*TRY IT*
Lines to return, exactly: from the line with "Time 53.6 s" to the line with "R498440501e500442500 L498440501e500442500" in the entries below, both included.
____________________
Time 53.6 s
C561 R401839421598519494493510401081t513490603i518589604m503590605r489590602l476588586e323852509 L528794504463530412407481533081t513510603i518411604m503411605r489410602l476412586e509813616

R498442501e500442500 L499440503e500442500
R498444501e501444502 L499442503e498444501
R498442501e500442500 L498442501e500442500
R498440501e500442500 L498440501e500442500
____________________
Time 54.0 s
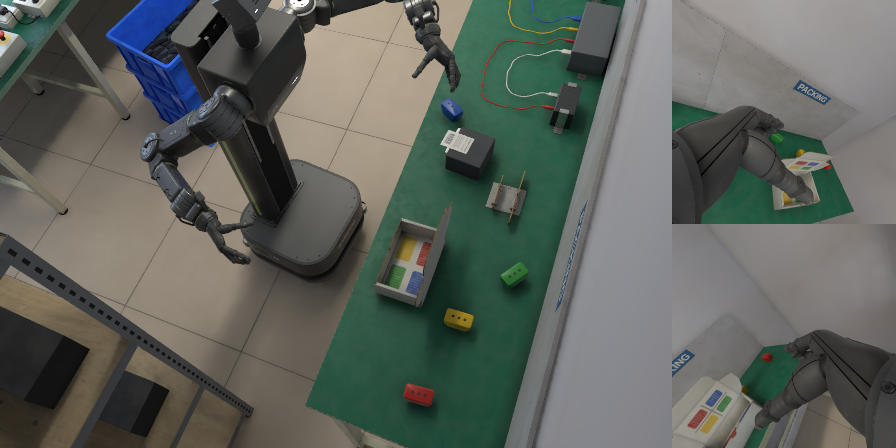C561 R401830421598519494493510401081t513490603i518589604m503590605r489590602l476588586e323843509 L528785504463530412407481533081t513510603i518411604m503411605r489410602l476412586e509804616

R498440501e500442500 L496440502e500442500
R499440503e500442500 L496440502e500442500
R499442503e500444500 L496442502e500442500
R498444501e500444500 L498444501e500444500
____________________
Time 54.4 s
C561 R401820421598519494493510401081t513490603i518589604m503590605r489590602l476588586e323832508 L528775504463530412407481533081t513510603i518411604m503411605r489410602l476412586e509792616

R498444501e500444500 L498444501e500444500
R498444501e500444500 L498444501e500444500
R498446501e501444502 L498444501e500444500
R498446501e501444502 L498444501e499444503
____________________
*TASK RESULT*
Time 53.6 s
C561 R401839421598519494493510401081t513490603i518589604m503590605r489590602l476588586e323852509 L528794504463530412407481533081t513510603i518411604m503411605r489410602l476412586e509813616

R498442501e500442500 L499440503e500442500
R498444501e501444502 L499442503e498444501
R498442501e500442500 L498442501e500442500
R498440501e500442500 L498440501e500442500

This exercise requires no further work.